What value represents the vertical translation from the graph of the parent function f(x) = x^2 to the graph of the function g(x) = (x + 5)^2 + 3?
If I am correct, the vertical displacement is 3 and the horizontal displacement is 5.
Please double check this answer.
Change that: The horizontal displacement is -5.
The qty (X + 5) is the independent variable.
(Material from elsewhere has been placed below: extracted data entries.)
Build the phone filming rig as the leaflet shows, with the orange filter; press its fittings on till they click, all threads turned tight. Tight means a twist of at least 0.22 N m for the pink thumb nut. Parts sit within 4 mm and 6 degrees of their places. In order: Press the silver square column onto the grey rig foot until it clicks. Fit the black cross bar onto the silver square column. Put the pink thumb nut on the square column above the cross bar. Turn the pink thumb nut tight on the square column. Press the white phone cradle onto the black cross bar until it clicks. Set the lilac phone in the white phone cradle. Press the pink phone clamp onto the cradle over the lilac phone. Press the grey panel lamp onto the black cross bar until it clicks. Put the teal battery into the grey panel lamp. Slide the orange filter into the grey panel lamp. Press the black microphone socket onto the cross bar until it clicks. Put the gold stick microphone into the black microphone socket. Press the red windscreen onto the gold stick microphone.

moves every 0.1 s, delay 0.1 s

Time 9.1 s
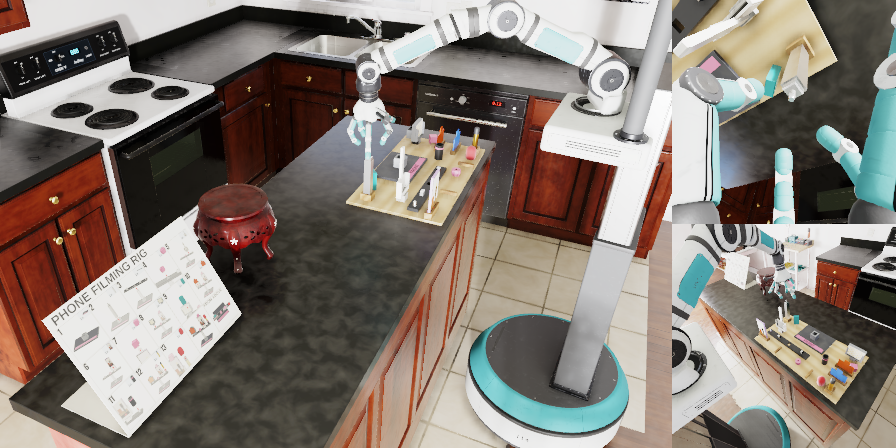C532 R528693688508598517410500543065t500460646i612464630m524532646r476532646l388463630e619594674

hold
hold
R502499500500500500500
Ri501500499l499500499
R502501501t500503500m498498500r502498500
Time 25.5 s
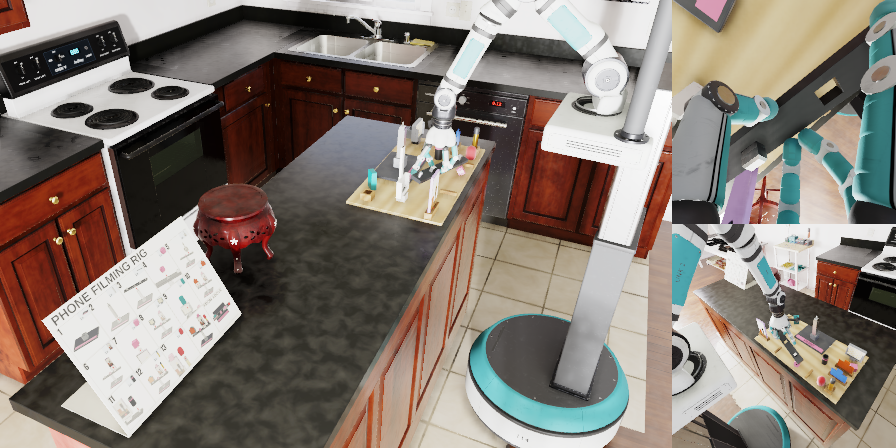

X + 5 = 0 when x = -5, hence the "origin" is displaced to the left.
In your other problem, the qty
(x -4) is the indep. var. x - 4 = 0 when x = +4.
If correct, these problems are asking how the origin is displaced from that of the parent function, which, in each case, has origin (0, 0).
this was no HELP
To determine the value that represents the vertical translation from the graph of the parent function f(x) = x^2 to the graph of the function g(x) = (x + 5)^2 + 3, we need to examine the transformation that occurred.
The general form of the quadratic function is f(x) = a(x-h)^2 + k, where (h,k) represents the vertex or the point of translation.
In the given function g(x) = (x + 5)^2 + 3, we can observe that the vertex has shifted 5 units to the left and 3 units up. The "+ 5" in the function represents the horizontal translation, and the "+ 3" represents the vertical translation.
Therefore, the value that represents the vertical translation from the graph of the parent function f(x) = x^2 to the graph of g(x) = (x + 5)^2 + 3 is +3 units.